Crafted Artisan Meadery makes mostly small-batch, limited releases. Taproom options and bottle selections are constantly changing, which is part of the fun. Here are a few of the meads you may find at the taproom or a store near you.
Barrel-Aged Wildflower: Using single-sourced wildflower honey, this noncarbonated mead is aged for more than six months in bourbon barrels with vanilla beans and coffee from Akron coffee roasters. “It has the right amount of barrel character without overpowering the coffee and vanilla notes,” says owner Kent Waldeck.

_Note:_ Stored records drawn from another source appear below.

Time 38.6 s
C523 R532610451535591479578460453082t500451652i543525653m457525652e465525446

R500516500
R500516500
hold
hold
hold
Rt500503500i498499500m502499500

Strawberry & Basil: This flavor is part of Crafted Artisan Meadery’s new Gastrognome Series of meads inspired by fine dining. “How we make our mead — it is a very culinary approach,” explains Waldeck. “The basil pairs together very well with the strawberry’s jammy sweetness.”
Pollen-Nation: Made with blackberries and cascade hops, this mead was Waldeck’s first session mead. He made 550 gallons without even sampling a test batch, and it went on to win a gold medal at the 2014 Mazer Cup, an international competition for the best meads in the world. “This is our flagship session mead,” says Waldeck. “The floral notes of the cascade hops marry well with the tart blackberries. … It is a great gateway mead for those who have never experienced mead before.”
Baklava to the Future: This dessert-inspired mead is made with 200 pounds of toasted,
crushed walnuts. Waldeck and his crew also bake 150 pounds of phyllo dough and add it
to the batch. “We round that out with vanilla and cinnamon to capture that baklava character,” explains Waldeck.